溶血性尿毒症症候群に進行した場合、2週間ほど入院して治療します。貧血の強い場合には、輸血が必要になります。急性腎不全になり、尿毒症を発症した場合には、一時的に血液透析が必要になります。人工透析か腹膜透析による血液透析で、血中尿素窒素(BUN)を除去し、血中電解質(主にナトリウム、クロール、カリウム、カルシウム)を正常に保ちながら、腎機能の回復を待ちます。

そのほかの治療として、新鮮凍結血漿(けっしょう)の輸注、大量ガンマグロブリン療法、血漿交換などが行われます。

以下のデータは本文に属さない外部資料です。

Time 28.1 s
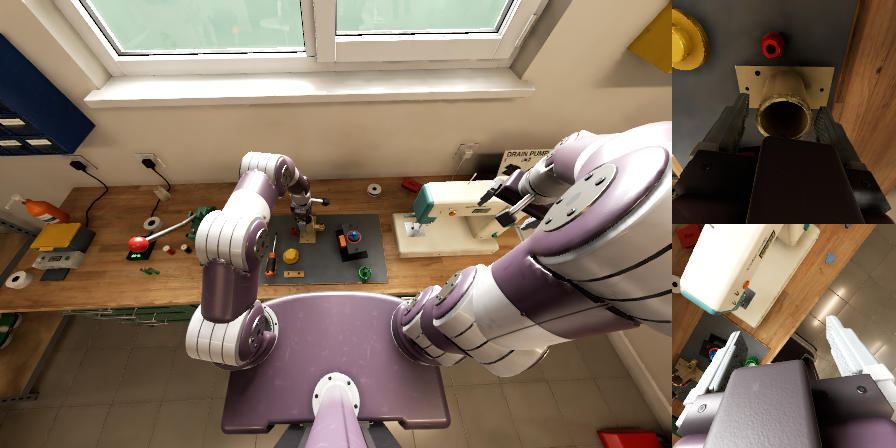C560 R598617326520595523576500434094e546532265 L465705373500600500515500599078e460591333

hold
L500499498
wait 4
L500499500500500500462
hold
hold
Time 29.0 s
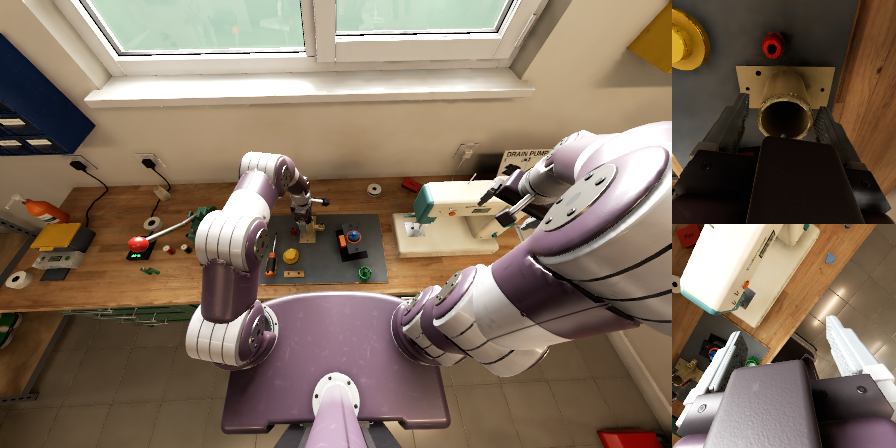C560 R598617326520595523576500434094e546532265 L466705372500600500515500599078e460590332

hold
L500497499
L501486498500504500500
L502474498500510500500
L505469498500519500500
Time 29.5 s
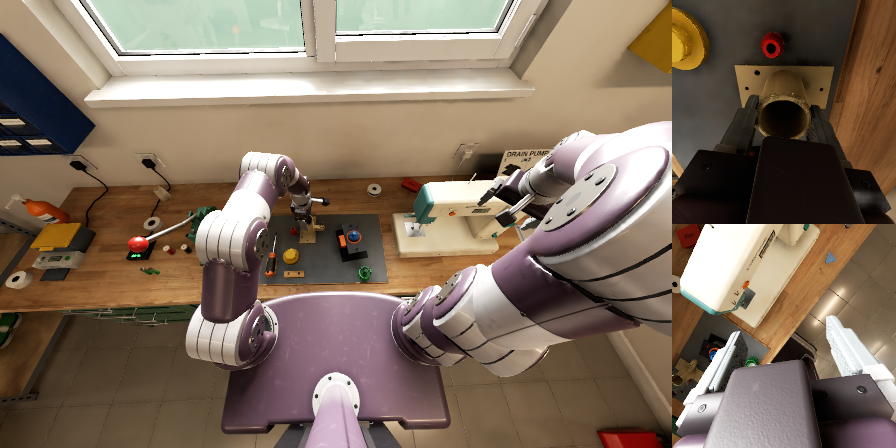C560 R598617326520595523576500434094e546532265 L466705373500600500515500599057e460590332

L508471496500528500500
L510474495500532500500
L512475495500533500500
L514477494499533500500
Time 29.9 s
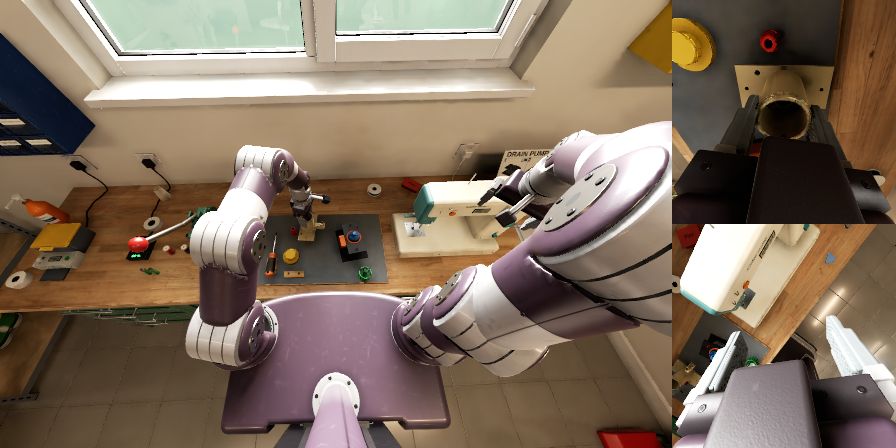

以前は死亡率の高い疾患でしたが、現在は95パーセント以上の子供は救命可能です。ただし、溶血性尿毒症症候群が回復して退院した場合も、長期に渡って腎臓の障害が残ることがあるので、長期間の定期的診察を受ける必要があります。

予防のためには、Oー157は生焼けのひき肉や殺菌処理されていない牛乳やチーズ、あるいは汚染された井戸水などによって感染するので、十分な手洗いや食品の加熱を心掛けることです。Oー157は熱に弱く、75度で1分間以上加熱すれば死滅しますので、ひき肉などは中心部まで加熱し生焼けの部分を残さないようにします。